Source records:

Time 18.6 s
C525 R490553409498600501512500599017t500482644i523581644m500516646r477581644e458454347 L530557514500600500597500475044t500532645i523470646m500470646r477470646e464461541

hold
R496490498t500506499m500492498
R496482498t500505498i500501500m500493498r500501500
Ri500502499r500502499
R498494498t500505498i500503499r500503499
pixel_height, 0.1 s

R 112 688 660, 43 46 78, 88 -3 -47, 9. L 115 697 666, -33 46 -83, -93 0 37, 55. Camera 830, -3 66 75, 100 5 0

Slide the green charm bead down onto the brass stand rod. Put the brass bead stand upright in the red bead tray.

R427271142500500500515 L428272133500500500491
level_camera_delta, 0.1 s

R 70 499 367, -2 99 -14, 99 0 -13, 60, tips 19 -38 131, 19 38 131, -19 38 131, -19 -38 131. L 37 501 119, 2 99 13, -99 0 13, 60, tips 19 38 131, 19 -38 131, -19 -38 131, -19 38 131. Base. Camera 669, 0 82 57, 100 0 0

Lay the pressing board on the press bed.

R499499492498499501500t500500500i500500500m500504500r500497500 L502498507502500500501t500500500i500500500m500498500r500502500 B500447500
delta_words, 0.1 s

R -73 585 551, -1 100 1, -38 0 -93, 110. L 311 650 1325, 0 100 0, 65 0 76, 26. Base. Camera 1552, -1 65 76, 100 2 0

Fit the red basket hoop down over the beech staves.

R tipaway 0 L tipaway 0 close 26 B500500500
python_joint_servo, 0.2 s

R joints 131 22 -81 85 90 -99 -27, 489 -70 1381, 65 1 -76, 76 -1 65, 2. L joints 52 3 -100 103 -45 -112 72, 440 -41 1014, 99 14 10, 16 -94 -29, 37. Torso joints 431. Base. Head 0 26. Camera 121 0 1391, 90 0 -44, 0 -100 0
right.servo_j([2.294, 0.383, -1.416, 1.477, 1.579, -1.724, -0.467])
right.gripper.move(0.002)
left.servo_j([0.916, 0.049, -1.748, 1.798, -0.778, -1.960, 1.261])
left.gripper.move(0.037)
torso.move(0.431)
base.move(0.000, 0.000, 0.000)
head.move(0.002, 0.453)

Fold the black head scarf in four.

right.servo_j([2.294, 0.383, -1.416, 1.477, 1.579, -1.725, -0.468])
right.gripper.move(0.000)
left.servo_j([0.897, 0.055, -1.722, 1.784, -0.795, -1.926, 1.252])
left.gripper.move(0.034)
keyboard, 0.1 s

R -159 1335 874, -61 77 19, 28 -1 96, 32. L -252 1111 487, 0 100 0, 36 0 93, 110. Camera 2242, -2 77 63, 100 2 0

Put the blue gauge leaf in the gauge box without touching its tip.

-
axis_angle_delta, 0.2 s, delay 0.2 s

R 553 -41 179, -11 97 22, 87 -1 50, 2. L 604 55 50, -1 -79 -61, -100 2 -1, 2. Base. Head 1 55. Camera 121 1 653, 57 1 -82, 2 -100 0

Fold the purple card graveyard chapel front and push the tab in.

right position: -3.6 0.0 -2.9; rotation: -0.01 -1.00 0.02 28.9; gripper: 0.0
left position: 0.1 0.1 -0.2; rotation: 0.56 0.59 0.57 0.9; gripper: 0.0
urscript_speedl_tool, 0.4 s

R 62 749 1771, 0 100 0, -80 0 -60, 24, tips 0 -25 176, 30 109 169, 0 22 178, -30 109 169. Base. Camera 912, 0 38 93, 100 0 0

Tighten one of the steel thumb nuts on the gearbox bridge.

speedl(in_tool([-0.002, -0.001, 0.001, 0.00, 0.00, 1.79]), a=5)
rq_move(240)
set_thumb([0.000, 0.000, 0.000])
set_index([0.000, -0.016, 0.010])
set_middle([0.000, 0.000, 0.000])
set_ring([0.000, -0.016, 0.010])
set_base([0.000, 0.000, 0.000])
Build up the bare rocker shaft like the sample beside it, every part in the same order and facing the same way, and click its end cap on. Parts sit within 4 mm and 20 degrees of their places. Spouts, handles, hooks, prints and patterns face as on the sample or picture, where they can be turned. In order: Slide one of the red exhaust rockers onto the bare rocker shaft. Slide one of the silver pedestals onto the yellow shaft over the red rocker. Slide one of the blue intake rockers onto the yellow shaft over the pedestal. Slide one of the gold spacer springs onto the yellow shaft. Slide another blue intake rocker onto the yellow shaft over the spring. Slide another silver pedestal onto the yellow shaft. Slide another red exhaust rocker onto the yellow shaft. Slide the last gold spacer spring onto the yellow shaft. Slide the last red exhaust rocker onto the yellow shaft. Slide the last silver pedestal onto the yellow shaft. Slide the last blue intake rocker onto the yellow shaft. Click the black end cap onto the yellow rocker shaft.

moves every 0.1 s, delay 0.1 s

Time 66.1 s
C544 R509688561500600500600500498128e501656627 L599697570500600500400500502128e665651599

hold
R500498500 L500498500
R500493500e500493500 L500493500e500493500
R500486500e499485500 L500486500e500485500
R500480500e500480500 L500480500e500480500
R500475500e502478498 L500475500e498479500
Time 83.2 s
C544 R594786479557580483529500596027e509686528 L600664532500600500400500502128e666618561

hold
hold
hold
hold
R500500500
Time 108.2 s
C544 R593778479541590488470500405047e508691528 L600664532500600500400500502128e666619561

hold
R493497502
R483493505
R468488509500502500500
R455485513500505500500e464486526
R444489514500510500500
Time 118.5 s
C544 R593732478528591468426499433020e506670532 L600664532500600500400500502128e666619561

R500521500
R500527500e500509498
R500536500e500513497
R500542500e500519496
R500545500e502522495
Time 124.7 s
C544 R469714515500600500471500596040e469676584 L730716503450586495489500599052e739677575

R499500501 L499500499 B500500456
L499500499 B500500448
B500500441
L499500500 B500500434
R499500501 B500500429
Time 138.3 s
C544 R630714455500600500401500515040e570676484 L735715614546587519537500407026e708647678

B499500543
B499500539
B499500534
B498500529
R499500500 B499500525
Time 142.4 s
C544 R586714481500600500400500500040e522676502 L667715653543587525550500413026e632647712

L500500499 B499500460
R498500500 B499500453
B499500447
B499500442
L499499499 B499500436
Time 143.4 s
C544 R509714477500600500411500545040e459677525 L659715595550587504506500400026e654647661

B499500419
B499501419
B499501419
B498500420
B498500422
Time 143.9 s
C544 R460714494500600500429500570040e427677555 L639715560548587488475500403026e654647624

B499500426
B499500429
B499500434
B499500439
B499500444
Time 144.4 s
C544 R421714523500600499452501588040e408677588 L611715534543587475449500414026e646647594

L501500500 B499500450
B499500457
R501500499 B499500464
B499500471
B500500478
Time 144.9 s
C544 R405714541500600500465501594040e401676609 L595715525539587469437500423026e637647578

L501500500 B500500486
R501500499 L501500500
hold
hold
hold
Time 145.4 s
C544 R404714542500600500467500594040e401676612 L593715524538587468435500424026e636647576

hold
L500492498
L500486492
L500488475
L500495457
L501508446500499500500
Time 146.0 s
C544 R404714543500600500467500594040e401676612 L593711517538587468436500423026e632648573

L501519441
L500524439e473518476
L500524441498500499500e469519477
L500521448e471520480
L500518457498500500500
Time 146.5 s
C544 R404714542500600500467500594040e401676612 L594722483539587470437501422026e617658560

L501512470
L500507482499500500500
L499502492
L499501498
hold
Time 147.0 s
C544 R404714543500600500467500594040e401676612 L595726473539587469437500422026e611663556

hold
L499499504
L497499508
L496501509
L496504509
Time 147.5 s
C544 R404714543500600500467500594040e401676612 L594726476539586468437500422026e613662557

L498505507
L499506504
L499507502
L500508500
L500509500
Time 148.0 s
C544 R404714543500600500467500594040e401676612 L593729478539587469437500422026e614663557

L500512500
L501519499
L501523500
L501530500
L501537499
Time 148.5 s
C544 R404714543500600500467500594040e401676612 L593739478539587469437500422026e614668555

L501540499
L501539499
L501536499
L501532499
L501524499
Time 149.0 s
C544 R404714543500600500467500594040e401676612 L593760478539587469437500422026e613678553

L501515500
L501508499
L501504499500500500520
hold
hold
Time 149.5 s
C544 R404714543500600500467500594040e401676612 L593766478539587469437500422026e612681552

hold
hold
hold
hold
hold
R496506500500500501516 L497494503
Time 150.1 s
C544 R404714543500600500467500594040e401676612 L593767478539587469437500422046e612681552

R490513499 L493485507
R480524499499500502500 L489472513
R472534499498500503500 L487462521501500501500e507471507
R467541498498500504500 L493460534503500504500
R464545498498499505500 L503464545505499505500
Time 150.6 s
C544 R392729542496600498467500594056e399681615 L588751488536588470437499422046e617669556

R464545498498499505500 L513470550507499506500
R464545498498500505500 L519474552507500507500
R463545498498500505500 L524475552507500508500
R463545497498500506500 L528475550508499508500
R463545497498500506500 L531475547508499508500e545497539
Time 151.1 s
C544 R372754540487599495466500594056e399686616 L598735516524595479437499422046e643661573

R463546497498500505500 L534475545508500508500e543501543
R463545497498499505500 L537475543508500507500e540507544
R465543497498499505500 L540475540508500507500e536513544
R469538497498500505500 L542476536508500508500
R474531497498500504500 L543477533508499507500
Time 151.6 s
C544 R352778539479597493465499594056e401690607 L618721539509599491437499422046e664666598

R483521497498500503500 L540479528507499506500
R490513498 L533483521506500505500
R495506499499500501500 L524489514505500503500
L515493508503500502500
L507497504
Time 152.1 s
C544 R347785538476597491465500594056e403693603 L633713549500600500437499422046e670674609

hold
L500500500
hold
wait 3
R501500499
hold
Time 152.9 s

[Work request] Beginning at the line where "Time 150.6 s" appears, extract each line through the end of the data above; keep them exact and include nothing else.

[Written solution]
Time 150.6 s
C544 R392729542496600498467500594056e399681615 L588751488536588470437499422046e617669556

R464545498498499505500 L513470550507499506500
R464545498498500505500 L519474552507500507500
R463545498498500505500 L524475552507500508500
R463545497498500506500 L528475550508499508500
R463545497498500506500 L531475547508499508500e545497539
Time 151.1 s
C544 R372754540487599495466500594056e399686616 L598735516524595479437499422046e643661573

R463546497498500505500 L534475545508500508500e543501543
R463545497498499505500 L537475543508500507500e540507544
R465543497498499505500 L540475540508500507500e536513544
R469538497498500505500 L542476536508500508500
R474531497498500504500 L543477533508499507500
Time 151.6 s
C544 R352778539479597493465499594056e401690607 L618721539509599491437499422046e664666598

R483521497498500503500 L540479528507499506500
R490513498 L533483521506500505500
R495506499499500501500 L524489514505500503500
L515493508503500502500
L507497504
Time 152.1 s
C544 R347785538476597491465500594056e403693603 L633713549500600500437499422046e670674609

hold
L500500500
hold
wait 3
R501500499
hold
Time 152.9 s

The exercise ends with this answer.